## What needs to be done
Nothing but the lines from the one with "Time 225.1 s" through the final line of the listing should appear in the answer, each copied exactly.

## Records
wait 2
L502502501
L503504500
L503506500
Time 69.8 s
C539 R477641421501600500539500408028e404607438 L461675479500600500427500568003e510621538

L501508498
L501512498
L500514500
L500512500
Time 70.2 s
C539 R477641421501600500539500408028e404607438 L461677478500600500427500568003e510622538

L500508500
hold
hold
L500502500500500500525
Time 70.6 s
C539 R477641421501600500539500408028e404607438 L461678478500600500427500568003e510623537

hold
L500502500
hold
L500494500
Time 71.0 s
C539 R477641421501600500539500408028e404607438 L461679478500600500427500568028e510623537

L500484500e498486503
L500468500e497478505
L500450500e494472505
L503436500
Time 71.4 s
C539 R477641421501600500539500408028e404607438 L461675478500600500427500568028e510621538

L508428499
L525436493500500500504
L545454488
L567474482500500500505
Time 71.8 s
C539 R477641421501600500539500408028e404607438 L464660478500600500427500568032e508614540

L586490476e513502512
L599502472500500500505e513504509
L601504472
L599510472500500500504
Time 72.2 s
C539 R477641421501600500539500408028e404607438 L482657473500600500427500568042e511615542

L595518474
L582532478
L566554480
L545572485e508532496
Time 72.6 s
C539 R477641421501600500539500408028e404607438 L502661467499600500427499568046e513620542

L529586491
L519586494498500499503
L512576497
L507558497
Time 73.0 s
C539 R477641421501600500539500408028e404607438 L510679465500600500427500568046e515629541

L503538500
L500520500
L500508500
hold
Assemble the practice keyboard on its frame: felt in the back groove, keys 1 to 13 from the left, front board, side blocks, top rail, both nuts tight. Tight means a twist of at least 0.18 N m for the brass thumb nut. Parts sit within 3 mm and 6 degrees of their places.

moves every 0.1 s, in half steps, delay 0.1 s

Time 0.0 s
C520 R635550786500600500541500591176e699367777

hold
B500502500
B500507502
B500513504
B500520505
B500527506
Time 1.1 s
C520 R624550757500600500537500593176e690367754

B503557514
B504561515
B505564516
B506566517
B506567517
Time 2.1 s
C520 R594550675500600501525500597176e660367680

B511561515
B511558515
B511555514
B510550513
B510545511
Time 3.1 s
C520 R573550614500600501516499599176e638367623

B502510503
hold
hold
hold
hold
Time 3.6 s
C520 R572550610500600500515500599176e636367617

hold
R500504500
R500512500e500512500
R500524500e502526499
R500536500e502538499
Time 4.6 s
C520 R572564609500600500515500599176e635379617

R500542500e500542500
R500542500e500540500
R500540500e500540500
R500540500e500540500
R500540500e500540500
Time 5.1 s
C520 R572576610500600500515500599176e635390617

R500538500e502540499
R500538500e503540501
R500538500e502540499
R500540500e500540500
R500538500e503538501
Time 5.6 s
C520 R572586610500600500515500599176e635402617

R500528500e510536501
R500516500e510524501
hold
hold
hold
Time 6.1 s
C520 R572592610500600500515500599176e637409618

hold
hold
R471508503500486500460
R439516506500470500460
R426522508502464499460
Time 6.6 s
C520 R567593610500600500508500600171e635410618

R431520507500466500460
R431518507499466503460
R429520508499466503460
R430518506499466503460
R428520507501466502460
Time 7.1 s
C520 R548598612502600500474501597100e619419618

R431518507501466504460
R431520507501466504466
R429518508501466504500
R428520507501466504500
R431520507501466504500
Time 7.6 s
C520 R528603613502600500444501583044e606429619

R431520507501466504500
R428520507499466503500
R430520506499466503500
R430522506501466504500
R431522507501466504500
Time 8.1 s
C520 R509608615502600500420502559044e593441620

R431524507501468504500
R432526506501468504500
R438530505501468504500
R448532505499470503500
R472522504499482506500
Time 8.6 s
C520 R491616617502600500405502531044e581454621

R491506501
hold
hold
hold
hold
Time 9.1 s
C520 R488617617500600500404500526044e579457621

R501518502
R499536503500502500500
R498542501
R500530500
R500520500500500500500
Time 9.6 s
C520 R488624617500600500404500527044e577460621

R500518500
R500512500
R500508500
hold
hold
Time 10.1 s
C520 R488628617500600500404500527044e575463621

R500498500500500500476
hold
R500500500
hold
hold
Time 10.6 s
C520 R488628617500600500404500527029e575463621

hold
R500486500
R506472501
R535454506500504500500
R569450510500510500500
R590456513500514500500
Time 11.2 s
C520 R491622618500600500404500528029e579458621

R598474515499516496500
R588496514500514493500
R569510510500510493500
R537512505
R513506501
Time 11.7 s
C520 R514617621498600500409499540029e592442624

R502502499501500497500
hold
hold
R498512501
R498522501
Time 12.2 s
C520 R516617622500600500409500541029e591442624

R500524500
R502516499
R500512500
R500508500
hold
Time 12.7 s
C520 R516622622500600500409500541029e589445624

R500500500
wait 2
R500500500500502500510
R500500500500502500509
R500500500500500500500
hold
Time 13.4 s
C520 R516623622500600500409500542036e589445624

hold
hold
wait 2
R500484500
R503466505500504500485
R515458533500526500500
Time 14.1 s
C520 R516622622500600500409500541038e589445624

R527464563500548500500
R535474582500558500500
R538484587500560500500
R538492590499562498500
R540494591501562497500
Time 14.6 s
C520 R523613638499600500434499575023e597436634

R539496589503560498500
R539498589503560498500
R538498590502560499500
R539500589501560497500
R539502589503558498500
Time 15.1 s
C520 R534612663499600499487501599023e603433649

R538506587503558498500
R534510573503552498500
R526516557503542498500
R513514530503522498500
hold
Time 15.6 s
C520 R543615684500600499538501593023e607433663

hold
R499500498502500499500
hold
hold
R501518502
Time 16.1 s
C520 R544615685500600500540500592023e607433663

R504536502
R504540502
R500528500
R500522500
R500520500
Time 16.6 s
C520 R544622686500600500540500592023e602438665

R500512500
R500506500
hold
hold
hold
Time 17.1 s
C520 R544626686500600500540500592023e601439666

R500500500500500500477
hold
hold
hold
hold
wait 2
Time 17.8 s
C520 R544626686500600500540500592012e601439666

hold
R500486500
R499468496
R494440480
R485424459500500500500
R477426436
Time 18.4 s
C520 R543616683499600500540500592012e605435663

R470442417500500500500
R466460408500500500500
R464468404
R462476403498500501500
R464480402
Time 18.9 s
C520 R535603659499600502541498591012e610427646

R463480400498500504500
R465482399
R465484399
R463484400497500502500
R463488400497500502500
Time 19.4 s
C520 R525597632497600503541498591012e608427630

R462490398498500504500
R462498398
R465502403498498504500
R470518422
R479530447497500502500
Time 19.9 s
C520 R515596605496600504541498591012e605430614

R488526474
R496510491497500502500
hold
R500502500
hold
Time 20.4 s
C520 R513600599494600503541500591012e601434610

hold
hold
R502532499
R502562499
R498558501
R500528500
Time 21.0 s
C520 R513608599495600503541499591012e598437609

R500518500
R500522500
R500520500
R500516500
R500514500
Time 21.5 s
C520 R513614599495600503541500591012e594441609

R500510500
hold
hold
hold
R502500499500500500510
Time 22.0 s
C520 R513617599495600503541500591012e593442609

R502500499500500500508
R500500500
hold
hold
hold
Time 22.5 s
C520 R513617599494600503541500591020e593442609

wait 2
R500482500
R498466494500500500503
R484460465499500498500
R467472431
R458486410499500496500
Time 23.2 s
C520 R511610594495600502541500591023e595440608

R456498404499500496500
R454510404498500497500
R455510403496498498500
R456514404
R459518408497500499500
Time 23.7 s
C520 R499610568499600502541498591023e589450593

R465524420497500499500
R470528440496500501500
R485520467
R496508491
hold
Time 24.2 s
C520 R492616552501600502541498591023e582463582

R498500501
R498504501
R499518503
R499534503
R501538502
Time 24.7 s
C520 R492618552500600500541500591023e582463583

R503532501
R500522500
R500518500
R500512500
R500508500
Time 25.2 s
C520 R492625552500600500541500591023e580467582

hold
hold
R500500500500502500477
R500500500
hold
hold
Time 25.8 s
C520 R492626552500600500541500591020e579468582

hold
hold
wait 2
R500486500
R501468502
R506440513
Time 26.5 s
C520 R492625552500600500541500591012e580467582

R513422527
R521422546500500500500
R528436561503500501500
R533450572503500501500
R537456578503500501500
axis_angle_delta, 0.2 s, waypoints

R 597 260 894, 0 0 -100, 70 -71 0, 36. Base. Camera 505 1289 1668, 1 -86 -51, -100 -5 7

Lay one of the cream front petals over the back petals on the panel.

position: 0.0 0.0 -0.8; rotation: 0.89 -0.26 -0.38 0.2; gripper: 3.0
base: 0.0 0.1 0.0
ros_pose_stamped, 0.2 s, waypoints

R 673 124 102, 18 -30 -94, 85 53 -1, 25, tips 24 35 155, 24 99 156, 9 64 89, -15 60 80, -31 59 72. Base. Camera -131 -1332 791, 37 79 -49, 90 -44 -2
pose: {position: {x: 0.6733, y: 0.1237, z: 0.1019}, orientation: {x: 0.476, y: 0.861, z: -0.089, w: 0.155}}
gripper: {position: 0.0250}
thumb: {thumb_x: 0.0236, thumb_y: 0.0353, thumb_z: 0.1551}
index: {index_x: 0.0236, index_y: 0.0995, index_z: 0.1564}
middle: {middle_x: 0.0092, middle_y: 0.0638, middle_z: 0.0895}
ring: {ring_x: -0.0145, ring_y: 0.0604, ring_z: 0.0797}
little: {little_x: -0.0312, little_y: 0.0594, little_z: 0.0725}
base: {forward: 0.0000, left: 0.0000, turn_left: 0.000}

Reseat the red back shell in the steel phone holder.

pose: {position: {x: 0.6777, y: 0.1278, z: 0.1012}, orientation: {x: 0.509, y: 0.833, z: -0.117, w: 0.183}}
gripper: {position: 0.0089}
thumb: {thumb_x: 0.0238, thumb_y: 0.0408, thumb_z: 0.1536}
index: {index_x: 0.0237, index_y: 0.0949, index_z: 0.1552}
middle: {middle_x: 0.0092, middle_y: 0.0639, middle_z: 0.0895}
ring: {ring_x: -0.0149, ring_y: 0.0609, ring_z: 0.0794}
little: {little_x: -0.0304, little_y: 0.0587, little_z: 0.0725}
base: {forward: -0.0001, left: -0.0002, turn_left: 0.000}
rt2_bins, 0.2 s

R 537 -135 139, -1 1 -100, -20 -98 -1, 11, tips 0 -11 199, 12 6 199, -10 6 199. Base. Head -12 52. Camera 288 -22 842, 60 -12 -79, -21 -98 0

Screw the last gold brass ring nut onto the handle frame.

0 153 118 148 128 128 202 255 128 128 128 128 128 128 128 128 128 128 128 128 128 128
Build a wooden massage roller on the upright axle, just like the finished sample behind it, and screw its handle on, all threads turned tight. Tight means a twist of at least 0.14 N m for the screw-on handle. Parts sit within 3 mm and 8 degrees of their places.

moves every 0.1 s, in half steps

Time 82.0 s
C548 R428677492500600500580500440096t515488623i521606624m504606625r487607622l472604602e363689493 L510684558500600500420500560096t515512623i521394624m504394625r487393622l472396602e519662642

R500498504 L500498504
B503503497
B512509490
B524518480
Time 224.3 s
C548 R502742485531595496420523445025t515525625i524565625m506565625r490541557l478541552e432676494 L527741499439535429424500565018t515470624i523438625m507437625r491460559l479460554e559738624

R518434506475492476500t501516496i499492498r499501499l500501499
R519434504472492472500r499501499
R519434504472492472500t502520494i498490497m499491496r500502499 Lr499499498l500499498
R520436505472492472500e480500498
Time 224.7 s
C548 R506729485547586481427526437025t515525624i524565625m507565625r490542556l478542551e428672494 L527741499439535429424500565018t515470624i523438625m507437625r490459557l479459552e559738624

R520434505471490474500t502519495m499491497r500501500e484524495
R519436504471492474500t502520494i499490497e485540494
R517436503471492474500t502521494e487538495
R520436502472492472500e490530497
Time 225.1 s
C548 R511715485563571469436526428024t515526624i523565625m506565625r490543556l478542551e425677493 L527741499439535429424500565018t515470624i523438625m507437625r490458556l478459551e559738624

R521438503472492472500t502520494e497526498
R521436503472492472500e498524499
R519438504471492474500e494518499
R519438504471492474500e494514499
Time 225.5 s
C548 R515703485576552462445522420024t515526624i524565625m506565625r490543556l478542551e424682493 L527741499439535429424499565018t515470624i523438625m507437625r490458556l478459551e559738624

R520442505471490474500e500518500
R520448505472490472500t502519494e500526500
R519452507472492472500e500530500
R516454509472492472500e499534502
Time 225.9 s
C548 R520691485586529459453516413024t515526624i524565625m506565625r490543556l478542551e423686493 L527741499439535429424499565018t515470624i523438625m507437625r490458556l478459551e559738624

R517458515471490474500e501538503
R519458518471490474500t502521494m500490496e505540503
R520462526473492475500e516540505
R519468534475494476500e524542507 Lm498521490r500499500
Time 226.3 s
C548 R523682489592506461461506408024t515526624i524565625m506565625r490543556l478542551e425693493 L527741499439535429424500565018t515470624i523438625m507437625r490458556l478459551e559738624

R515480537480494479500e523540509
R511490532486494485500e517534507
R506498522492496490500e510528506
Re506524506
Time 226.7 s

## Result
Time 225.1 s
C548 R511715485563571469436526428024t515526624i523565625m506565625r490543556l478542551e425677493 L527741499439535429424500565018t515470624i523438625m507437625r490458556l478459551e559738624

R521438503472492472500t502520494e497526498
R521436503472492472500e498524499
R519438504471492474500e494518499
R519438504471492474500e494514499
Time 225.5 s
C548 R515703485576552462445522420024t515526624i524565625m506565625r490543556l478542551e424682493 L527741499439535429424499565018t515470624i523438625m507437625r490458556l478459551e559738624

R520442505471490474500e500518500
R520448505472490472500t502519494e500526500
R519452507472492472500e500530500
R516454509472492472500e499534502
Time 225.9 s
C548 R520691485586529459453516413024t515526624i524565625m506565625r490543556l478542551e423686493 L527741499439535429424499565018t515470624i523438625m507437625r490458556l478459551e559738624

R517458515471490474500e501538503
R519458518471490474500t502521494m500490496e505540503
R520462526473492475500e516540505
R519468534475494476500e524542507 Lm498521490r500499500
Time 226.3 s
C548 R523682489592506461461506408024t515526624i524565625m506565625r490543556l478542551e425693493 L527741499439535429424500565018t515470624i523438625m507437625r490458556l478459551e559738624

R515480537480494479500e523540509
R511490532486494485500e517534507
R506498522492496490500e510528506
Re506524506
Time 226.7 s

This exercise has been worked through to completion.